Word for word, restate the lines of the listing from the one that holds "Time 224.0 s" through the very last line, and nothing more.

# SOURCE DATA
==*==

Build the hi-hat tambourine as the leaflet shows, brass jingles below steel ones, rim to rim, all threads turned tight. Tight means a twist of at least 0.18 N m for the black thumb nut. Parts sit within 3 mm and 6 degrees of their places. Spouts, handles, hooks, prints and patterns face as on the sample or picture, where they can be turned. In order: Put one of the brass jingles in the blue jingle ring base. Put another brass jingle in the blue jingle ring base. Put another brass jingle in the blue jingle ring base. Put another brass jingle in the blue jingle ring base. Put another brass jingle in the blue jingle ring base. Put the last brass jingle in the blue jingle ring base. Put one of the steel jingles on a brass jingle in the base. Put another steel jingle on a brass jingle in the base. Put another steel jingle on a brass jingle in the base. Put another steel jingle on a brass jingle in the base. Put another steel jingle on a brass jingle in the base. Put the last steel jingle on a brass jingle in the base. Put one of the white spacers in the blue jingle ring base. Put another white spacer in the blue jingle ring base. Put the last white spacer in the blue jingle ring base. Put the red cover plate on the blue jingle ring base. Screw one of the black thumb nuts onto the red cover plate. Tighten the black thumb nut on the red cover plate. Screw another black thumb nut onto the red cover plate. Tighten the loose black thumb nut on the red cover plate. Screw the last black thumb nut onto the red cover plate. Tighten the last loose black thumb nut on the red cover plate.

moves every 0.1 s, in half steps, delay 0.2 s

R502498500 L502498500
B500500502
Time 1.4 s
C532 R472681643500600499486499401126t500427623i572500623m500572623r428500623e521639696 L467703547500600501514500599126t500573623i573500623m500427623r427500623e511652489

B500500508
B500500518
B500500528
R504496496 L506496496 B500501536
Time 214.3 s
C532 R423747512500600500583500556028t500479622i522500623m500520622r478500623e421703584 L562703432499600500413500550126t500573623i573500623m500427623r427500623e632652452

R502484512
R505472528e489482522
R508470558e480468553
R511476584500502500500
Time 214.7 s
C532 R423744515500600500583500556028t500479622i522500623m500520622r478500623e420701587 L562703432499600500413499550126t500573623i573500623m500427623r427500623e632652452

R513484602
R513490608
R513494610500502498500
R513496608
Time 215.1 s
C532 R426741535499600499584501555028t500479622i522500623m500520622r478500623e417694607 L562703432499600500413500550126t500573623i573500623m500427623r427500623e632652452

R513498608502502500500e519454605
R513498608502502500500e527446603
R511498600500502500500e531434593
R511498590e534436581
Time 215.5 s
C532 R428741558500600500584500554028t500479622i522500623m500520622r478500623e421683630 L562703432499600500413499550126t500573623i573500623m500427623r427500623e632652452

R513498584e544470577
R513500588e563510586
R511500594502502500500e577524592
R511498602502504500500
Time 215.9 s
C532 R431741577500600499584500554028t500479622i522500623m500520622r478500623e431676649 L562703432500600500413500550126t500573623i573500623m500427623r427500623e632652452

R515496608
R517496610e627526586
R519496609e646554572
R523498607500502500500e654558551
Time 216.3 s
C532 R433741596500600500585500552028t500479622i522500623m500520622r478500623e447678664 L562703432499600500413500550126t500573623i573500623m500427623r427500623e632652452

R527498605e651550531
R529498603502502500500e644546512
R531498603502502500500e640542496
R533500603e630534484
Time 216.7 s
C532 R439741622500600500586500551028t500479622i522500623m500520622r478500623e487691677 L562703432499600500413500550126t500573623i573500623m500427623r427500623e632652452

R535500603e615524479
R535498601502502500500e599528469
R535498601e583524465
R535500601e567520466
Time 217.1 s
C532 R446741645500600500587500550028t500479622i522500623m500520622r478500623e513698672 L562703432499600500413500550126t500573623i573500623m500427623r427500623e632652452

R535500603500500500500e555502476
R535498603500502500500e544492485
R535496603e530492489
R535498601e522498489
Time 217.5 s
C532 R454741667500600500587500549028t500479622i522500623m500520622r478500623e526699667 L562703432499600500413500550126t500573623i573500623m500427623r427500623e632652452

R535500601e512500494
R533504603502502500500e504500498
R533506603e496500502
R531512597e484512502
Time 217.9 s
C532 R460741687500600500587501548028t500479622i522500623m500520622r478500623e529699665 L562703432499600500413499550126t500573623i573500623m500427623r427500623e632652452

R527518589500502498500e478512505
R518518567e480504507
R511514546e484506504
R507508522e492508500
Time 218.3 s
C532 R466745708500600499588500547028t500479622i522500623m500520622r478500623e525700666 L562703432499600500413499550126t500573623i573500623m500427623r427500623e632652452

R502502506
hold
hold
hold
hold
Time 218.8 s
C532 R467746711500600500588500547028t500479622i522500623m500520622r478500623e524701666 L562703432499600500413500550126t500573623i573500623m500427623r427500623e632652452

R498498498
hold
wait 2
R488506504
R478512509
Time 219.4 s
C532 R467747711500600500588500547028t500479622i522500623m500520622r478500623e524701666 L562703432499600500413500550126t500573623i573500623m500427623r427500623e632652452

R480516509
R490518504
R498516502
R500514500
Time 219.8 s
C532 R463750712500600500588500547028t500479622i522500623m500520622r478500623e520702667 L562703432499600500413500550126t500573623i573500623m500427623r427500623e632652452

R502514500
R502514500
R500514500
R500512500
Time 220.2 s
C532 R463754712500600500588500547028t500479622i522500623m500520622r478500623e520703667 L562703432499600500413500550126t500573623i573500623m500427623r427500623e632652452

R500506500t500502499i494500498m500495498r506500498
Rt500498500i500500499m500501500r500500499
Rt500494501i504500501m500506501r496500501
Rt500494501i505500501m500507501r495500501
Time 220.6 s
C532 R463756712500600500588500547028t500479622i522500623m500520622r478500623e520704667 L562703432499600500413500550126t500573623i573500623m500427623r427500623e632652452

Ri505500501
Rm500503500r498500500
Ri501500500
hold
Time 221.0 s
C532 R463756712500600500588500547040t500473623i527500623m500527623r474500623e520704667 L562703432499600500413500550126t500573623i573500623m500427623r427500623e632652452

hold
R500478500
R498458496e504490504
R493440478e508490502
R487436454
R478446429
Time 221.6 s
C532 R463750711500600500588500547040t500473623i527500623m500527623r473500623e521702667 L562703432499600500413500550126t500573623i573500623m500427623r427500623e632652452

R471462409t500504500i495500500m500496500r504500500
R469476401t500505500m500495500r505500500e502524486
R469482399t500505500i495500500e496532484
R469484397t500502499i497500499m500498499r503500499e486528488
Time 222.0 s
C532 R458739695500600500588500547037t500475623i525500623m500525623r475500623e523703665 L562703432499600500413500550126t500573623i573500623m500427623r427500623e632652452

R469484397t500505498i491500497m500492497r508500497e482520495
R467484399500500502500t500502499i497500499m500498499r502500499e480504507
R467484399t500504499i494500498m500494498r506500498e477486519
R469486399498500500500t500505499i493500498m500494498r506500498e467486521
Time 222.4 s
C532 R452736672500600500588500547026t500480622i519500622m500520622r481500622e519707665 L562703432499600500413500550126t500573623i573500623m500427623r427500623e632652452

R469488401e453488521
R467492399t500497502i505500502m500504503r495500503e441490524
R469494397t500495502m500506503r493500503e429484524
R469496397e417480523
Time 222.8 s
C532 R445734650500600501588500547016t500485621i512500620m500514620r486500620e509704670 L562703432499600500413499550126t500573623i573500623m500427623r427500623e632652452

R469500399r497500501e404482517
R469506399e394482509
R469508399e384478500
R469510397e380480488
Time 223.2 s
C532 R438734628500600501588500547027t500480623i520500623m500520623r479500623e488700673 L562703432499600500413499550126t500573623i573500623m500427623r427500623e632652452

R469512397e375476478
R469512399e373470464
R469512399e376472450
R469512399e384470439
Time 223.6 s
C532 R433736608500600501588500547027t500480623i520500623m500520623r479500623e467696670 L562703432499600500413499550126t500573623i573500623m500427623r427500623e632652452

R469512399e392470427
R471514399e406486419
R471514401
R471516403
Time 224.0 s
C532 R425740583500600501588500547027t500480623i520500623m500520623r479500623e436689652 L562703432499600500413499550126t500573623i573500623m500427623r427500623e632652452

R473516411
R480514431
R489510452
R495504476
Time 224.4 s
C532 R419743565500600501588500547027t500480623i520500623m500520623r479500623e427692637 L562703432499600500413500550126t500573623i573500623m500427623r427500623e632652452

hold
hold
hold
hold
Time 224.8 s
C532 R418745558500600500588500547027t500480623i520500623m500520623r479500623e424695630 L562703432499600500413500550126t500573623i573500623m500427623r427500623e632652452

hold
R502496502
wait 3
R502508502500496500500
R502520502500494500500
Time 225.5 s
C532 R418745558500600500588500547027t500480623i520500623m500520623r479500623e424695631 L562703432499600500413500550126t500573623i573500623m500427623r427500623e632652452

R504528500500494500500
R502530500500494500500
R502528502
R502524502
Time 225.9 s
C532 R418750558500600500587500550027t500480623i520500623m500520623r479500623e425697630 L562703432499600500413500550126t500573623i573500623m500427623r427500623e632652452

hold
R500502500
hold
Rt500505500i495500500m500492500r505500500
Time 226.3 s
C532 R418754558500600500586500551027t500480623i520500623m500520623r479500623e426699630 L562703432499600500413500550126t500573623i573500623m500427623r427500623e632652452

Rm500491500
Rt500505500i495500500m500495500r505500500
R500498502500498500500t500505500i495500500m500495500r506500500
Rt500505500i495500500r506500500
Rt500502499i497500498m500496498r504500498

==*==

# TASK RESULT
Time 224.0 s
C532 R425740583500600501588500547027t500480623i520500623m500520623r479500623e436689652 L562703432499600500413499550126t500573623i573500623m500427623r427500623e632652452

R473516411
R480514431
R489510452
R495504476
Time 224.4 s
C532 R419743565500600501588500547027t500480623i520500623m500520623r479500623e427692637 L562703432499600500413500550126t500573623i573500623m500427623r427500623e632652452

hold
hold
hold
hold
Time 224.8 s
C532 R418745558500600500588500547027t500480623i520500623m500520623r479500623e424695630 L562703432499600500413500550126t500573623i573500623m500427623r427500623e632652452

hold
R502496502
wait 3
R502508502500496500500
R502520502500494500500
Time 225.5 s
C532 R418745558500600500588500547027t500480623i520500623m500520623r479500623e424695631 L562703432499600500413500550126t500573623i573500623m500427623r427500623e632652452

R504528500500494500500
R502530500500494500500
R502528502
R502524502
Time 225.9 s
C532 R418750558500600500587500550027t500480623i520500623m500520623r479500623e425697630 L562703432499600500413500550126t500573623i573500623m500427623r427500623e632652452

hold
R500502500
hold
Rt500505500i495500500m500492500r505500500
Time 226.3 s
C532 R418754558500600500586500551027t500480623i520500623m500520623r479500623e426699630 L562703432499600500413500550126t500573623i573500623m500427623r427500623e632652452

Rm500491500
Rt500505500i495500500m500495500r505500500
R500498502500498500500t500505500i495500500m500495500r506500500
Rt500505500i495500500r506500500
Rt500502499i497500498m500496498r504500498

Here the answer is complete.